Starting college is one of many big transitions in education and life skills for our kids with ADHD. Your student might have a strong start with high school successes. Now is the time to plan for thriving in a new environment. Begin by talking through these strategies for students starting or continuing their education.
Be prepared for classes with trusted tools and a time management plan.
Unlike high school with lots of structure, starting college creates demands on executive function with time management, routines, and distractions. Know what you will use as a planner and how you will set up your time by attending class, setting up a time to study, and knowing when you have time to go out. At first, this is hard because you are not sure how much time your out-of-class assignments will take. Handle this by setting up study time in a variety of locations to get accustomed to the routines of studying and the demands of classwork. Set up your class schedule so that your daily routine is similar every day.

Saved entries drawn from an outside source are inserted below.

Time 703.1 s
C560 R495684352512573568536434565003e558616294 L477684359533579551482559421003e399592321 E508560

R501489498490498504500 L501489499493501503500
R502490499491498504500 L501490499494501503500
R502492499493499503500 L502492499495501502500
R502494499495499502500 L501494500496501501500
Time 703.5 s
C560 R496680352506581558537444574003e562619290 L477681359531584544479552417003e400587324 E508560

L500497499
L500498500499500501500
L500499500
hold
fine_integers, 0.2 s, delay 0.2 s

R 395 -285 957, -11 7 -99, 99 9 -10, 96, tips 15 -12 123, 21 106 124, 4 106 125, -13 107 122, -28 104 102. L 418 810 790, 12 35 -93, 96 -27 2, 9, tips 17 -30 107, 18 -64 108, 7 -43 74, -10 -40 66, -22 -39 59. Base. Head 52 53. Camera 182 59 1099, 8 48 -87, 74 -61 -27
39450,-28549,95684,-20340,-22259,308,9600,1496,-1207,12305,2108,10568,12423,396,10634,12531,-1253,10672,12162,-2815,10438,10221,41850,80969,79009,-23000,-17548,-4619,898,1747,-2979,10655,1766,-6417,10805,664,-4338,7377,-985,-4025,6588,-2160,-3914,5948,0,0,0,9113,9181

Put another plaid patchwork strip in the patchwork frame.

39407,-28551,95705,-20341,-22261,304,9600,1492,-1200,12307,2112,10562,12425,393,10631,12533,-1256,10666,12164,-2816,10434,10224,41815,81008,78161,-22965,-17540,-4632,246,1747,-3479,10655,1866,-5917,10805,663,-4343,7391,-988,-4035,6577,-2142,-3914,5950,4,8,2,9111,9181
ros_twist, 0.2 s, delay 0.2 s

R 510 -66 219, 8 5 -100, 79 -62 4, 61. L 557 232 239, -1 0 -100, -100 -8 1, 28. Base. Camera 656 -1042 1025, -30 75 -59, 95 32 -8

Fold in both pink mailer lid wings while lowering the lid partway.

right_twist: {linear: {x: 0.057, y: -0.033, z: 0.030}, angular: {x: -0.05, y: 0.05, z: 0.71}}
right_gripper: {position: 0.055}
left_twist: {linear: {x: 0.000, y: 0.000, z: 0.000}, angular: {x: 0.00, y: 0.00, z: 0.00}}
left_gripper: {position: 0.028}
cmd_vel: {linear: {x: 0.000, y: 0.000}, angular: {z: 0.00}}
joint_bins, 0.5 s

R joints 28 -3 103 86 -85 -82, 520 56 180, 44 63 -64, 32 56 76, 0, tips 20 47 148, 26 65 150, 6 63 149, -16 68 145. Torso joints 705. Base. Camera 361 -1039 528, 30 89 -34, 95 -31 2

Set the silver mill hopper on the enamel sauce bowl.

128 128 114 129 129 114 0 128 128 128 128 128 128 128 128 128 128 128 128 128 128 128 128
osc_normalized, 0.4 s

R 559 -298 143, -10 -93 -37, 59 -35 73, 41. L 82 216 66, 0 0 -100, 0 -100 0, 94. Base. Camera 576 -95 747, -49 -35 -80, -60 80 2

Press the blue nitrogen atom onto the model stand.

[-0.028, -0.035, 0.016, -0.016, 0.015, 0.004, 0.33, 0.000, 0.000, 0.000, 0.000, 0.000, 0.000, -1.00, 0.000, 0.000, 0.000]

Capture information and prioritize your time. Record everything in your planner and use a task list if you need to be sure of all your assignments. Add a chart with your schedule in writing or program reminders on your smartphone. Prioritize important activities so that you earn the grades you want.
Build a support system
Transition to college is starting over with support. Creating a support system for when things get rough is your best first step on campus. Find the right support on campus at the disabilities office and check out the academic success office. Both are easy ways to find strong support academically immediately. For health, check out the on-campus health clinic. Your medication can be sent locally to the pharmacy in your new town. You can hire a coach or talk with a campus counselor when you feel overwhelmed.
Set up automated reminders for routines and reminders
Automation is a wonderful way to be sure stuff gets done. Reminder apps are helpful for making new routines and supporting existing routines. This will help you remember your medication, when to get to class and when to start your new school work routine. Set up automated refills for your medication through your pharmacy.
Organize your stuff
College dorm rooms are tiny, shared spaces. A lot of order and just a little stuff makes it easy to organize. If you have too much, bring some stuff home during breaks. Be sure your valuables, including your medicine, are safely stored, and organized. Most of your schoolwork will be digital so stay organized online with digital folders. Store what you use frequently with easy access and portability. Work with an ADHD coach or ask an organized friend for help.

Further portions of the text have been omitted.